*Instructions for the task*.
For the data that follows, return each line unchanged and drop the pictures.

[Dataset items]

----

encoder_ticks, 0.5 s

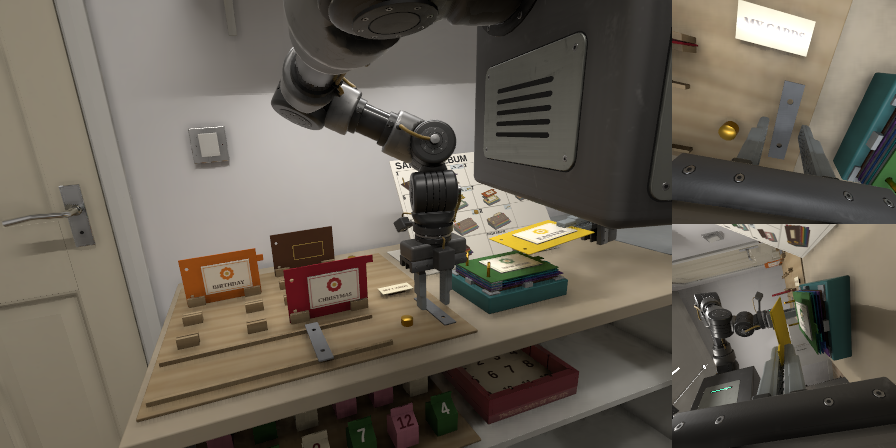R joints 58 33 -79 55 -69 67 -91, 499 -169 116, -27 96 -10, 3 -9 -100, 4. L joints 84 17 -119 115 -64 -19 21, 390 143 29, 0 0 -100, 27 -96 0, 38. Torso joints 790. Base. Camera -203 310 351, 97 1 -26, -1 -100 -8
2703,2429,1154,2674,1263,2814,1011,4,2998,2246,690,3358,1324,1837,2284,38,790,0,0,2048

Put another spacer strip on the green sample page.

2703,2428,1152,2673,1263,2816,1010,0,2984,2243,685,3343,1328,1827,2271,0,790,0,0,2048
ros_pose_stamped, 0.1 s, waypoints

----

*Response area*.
encoder_ticks, 0.5 s

R joints 58 33 -79 55 -69 67 -91, 499 -169 116, -27 96 -10, 3 -9 -100, 4. L joints 84 17 -119 115 -64 -19 21, 390 143 29, 0 0 -100, 27 -96 0, 38. Torso joints 790. Base. Camera -203 310 351, 97 1 -26, -1 -100 -8
2703,2429,1154,2674,1263,2814,1011,4,2998,2246,690,3358,1324,1837,2284,38,790,0,0,2048

Put another spacer strip on the green sample page.

2703,2428,1152,2673,1263,2816,1010,0,2984,2243,685,3343,1328,1827,2271,0,790,0,0,2048
ros_pose_stamped, 0.1 s, waypoints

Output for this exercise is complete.